Create the local directory mysql-data

   mkdir mysql-data

For solr uncomment

        volumes:
            - ./solr-data:/var/solr/data/cite-libre/data

Create the local directory solr-data

   mkdir solr-data

You can then launch docker compose

    docker-compose up -d

in the local directory mysql-data and solr-data you will see some files and directory being created.

By default keycloak use mysql for his database.
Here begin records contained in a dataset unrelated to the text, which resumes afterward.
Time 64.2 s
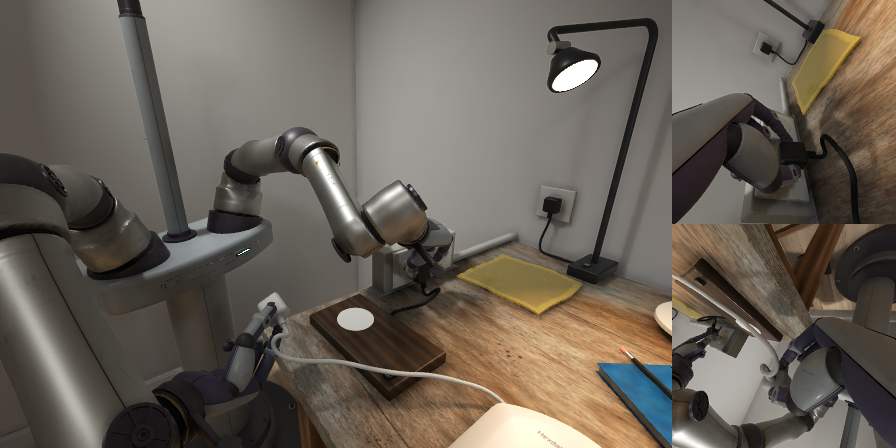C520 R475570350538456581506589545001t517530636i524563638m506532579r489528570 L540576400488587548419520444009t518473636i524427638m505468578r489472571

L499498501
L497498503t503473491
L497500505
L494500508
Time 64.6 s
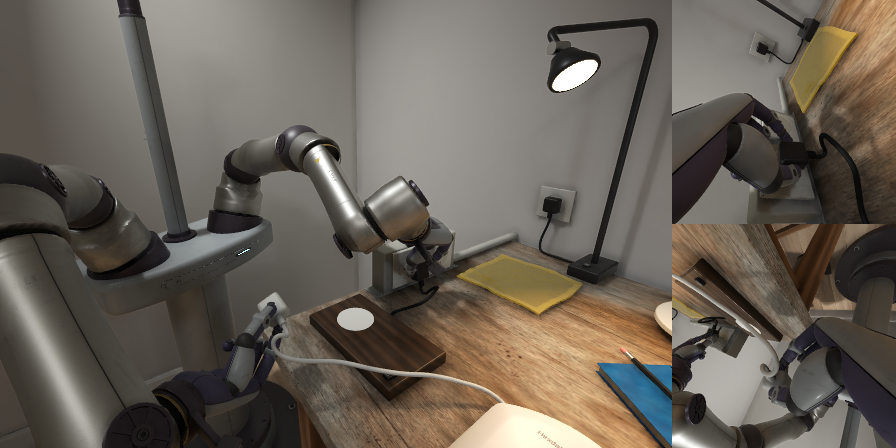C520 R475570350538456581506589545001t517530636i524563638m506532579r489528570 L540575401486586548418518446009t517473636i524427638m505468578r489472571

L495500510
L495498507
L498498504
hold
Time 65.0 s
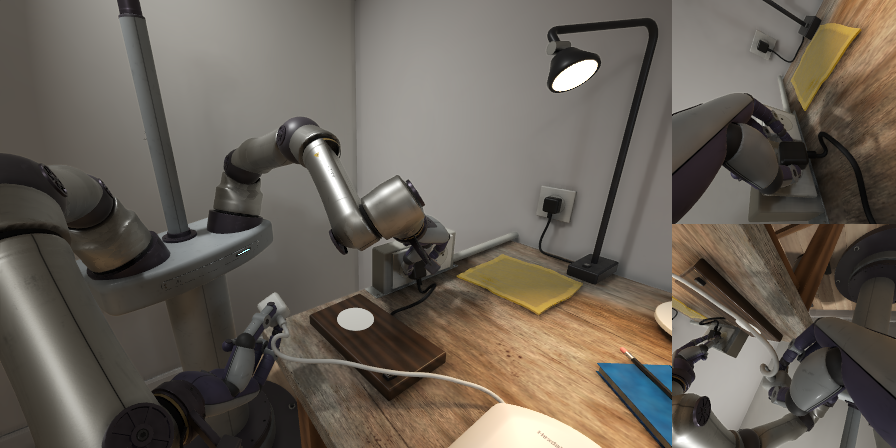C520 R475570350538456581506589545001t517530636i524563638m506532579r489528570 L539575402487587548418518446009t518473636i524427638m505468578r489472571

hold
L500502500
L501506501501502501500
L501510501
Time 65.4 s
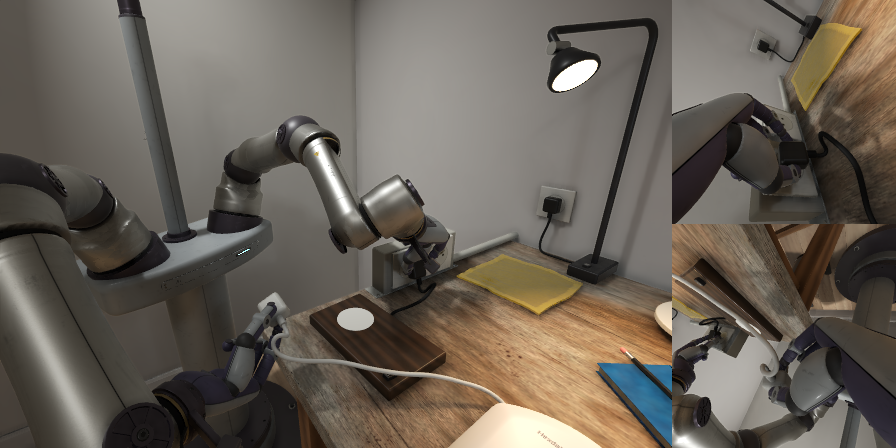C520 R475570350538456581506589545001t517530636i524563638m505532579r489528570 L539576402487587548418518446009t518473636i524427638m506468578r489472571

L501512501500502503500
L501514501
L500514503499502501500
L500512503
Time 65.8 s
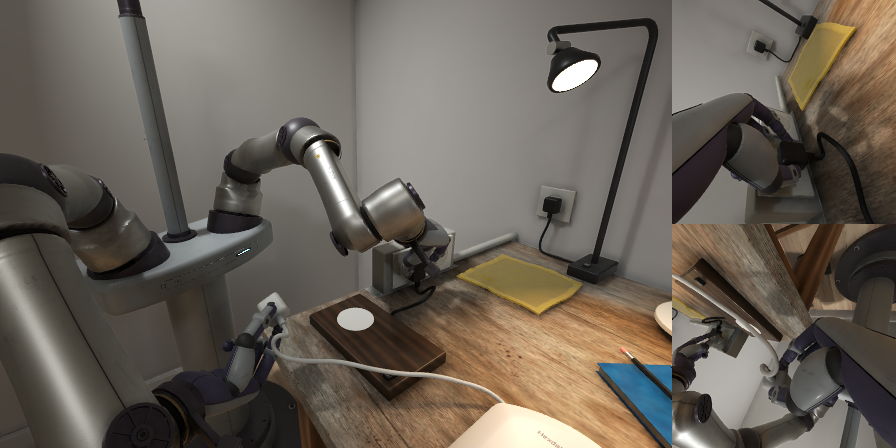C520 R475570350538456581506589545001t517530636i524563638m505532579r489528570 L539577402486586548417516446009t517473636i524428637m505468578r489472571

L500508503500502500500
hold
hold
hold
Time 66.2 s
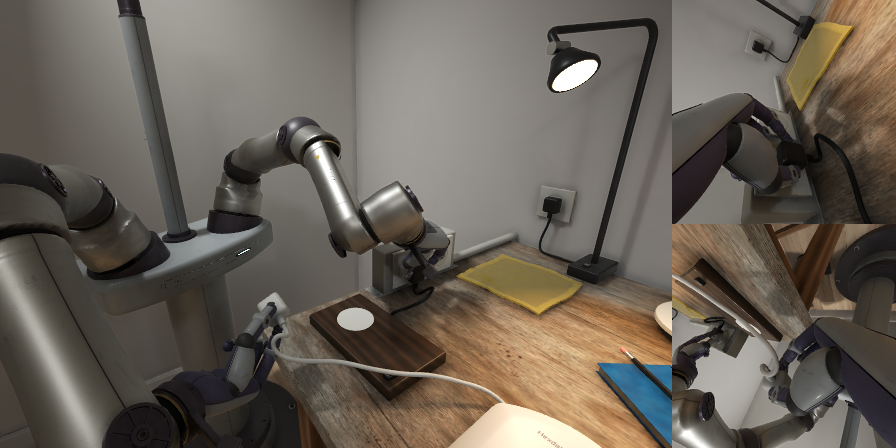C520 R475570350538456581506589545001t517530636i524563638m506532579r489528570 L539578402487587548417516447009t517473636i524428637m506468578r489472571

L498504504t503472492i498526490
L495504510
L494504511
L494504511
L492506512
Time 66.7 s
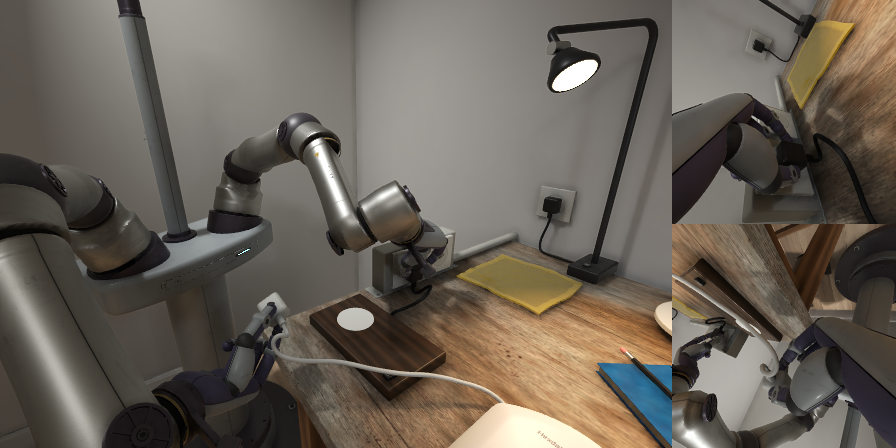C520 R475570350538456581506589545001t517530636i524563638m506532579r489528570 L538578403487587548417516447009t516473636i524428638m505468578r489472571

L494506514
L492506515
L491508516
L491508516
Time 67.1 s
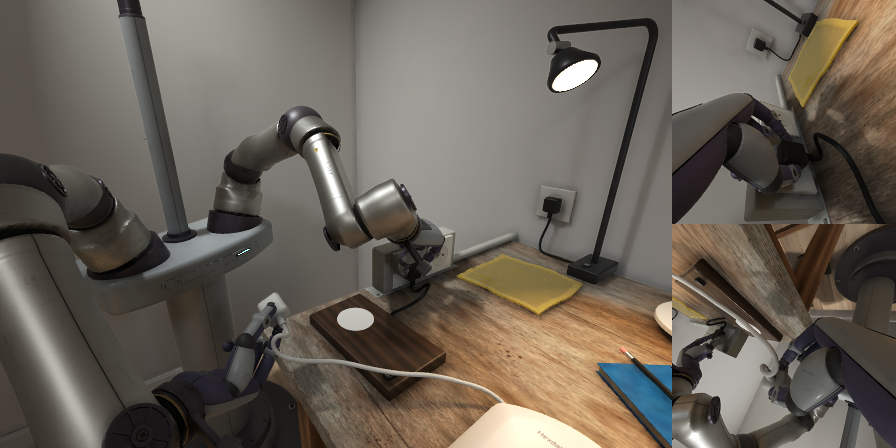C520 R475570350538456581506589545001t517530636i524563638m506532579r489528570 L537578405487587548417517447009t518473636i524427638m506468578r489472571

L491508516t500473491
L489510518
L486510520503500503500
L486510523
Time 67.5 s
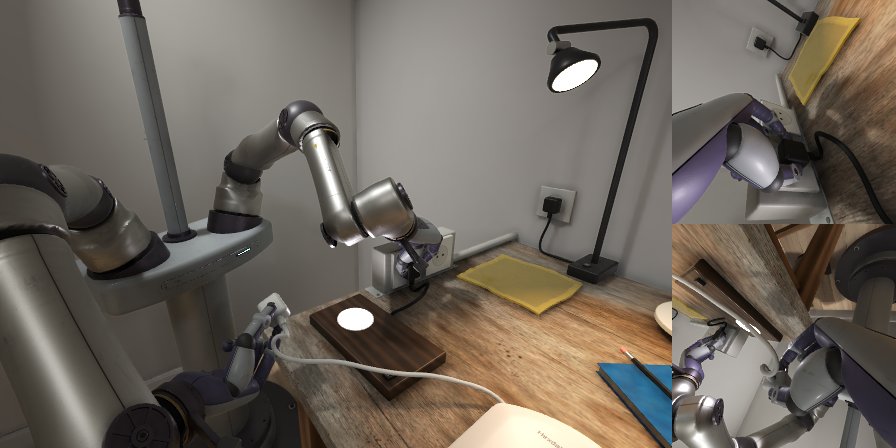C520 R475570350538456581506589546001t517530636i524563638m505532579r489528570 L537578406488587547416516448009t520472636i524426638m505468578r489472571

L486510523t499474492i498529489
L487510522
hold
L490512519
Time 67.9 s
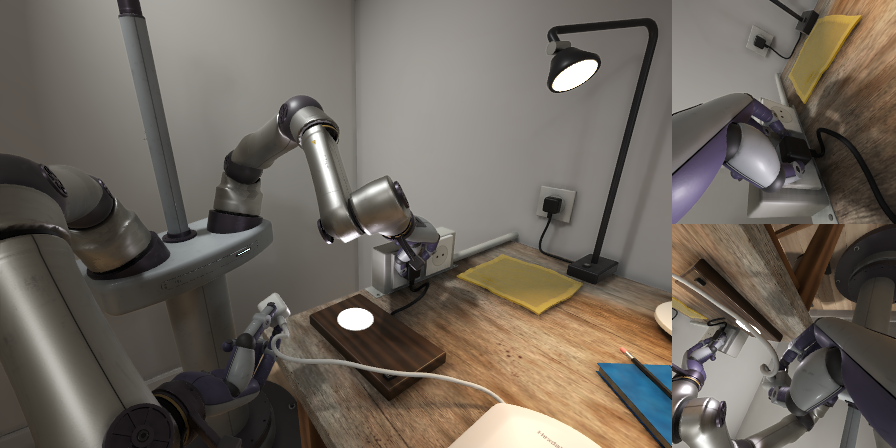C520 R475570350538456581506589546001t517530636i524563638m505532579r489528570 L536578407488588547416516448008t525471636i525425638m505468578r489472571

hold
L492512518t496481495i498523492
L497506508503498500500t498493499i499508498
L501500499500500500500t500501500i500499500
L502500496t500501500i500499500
If you want to use an external keycloak or an another OpenID provider please modify oauth2_context.xml in citelibre-rendez/webapp/WEB-INF/conf/override/plugins (for change callbackurl, client id, client secret...) and in docker compose delete keycloak entry

You can access to keycloak via http://localhost:8081/ => admin / admin1234

For test openid connection launch the following url :

http://localhost:8080/rendezvous/jsp/site/Portal.jsp?page=oauth2

and click on oauth2 image.

Users can be created in keycloak backend => Manage / Client or for demo you can use user demo : [email protected] / test1234=TEST1234

In matomo by default is displayed the day after today. Remember to change with the current date of the day if you want see the actual data

If you want to use an external database (only support mariabd or mysql for the moment), create a database for lutece with the following command :

    CREATE DATABASE citelibre
    CREATE USER 'admincitelibre'@'%' IDENTIFIED BY 'motdepasse'; 
    GRANT ALL PRIVILEGES ON *.* TO 'admincitelibre'@'%';

Load dump (dump.sql) to populate data with the following command :

    USE citelibre;
	SOURCE dump.sql;

Important If the database is hosted on the same server, make sure you don't use localhost as it will use the container's localhost, instead use the IP address of the server.

To check that the database is accessible through the container network, open a terminal on the app container and type the following command ...

    Openssl s_client -connect <IP_or_host>:<PORT>

...the output should look like...

    CONNECTED(00000003)
    140278331168064:error:1408F10B:SSL routines:ssl3_get_record:wrong version number:../ssl/record/ssl3_record.c:331:
    ---
    no peer certificate available
    ---
    No client certificate CA names sent
    ---
    SSL handshake has read 5 bytes and written 283 bytes
    Verification: OK
    ---
    New, (NONE), Cipher is (NONE)
    Secure Renegotiation IS NOT supported
    Compression: NONE
    Expansion: NONE
    No ALPN negotiated
    Early data was not sent
    Verify return code: 0 (ok)
    ---

... or it will look like

    140418660095296:error:0200206F:system library:connect:Connection refused:../crypto/bio/b_sock2.c:110:
    140418660095296:error:2008A067:BIO routines:BIO_connect:connect error:../crypto/bio/b_sock2.c:111:
    connect:errno=111

Create a database for matomo with the following command :

    CREATE DATABASE matomo
    CREATE USER 'adminmatomo'@'%' IDENTIFIED BY 'motdepasse'; 
    GRANT ALL PRIVILEGES ON *.* TO 'adminmatomo'@'%';

DO NOT use this without persisting your data and email. You should use mounted volumes as containers can be recreated and re-init all data.